In the morning, I will let my beloved take flight again, and I will re-read your two letters in more careful detail than I have been able to these last few days. The story of your capture, the re-awakening of your Ability, the disappearance of Brown himself, and the last words of the Admiral, are all stories that I wish to relate to MacTallan and Bennington in order to bring forward their careful consideration. As for Tollard, we consider him joined in our mission now, but not quite in our full confidence. For that reason I am loathe to read your letters aloud or bring them into areas where we meet. I have also not disclosed to Tollard the death of Segismund, and I wish to withhold that until a more appropriate time. I think there is more that Tollard can tell us yet, and I have a vague impression that knowledge of Segismund’s death may change his motives somehow.
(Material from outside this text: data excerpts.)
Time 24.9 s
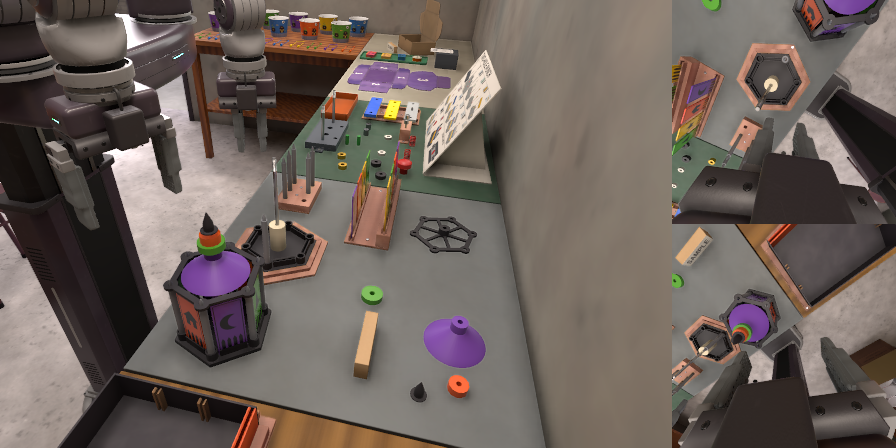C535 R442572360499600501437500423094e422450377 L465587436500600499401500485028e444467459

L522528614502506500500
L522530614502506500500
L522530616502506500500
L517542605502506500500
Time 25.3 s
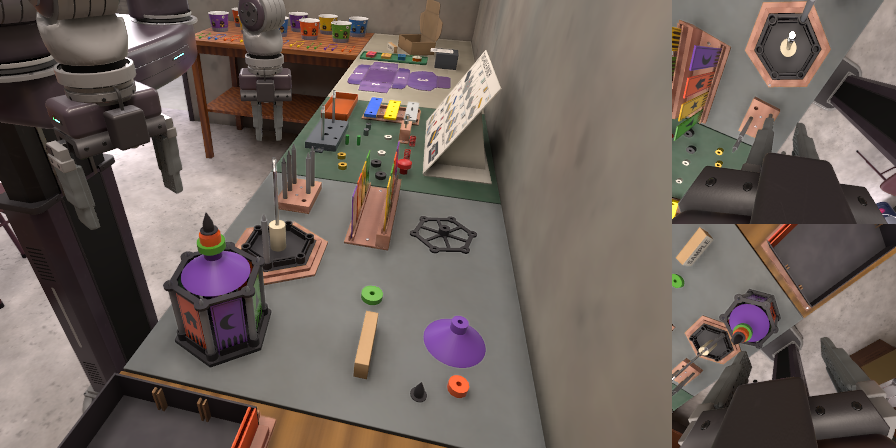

Please know that I have been most appreciative of your forbearance for my interruption in my part of the correspondence, and I will write again as soon as we here have decided on the next course of action. This will likely will be to muster a group of ships that can be used to transport whatever human survivors that we can find alive still on Skald to safety here in Greysham. For her part, Bennington favors the use of the Rexley Device and the “bright blood” to continue a de-transformation of rat-men, but I do not have the capacity to contemplate this at the present moment. I will say, however, that we have begun to discuss plans such as these and the role that MacTallan’s map of portals might play. Should you decide to hunt down that abomination Brown, MacTallan has already set to work on a copy of the map for your use. It is not complete yet, but expect it in a future missive from me.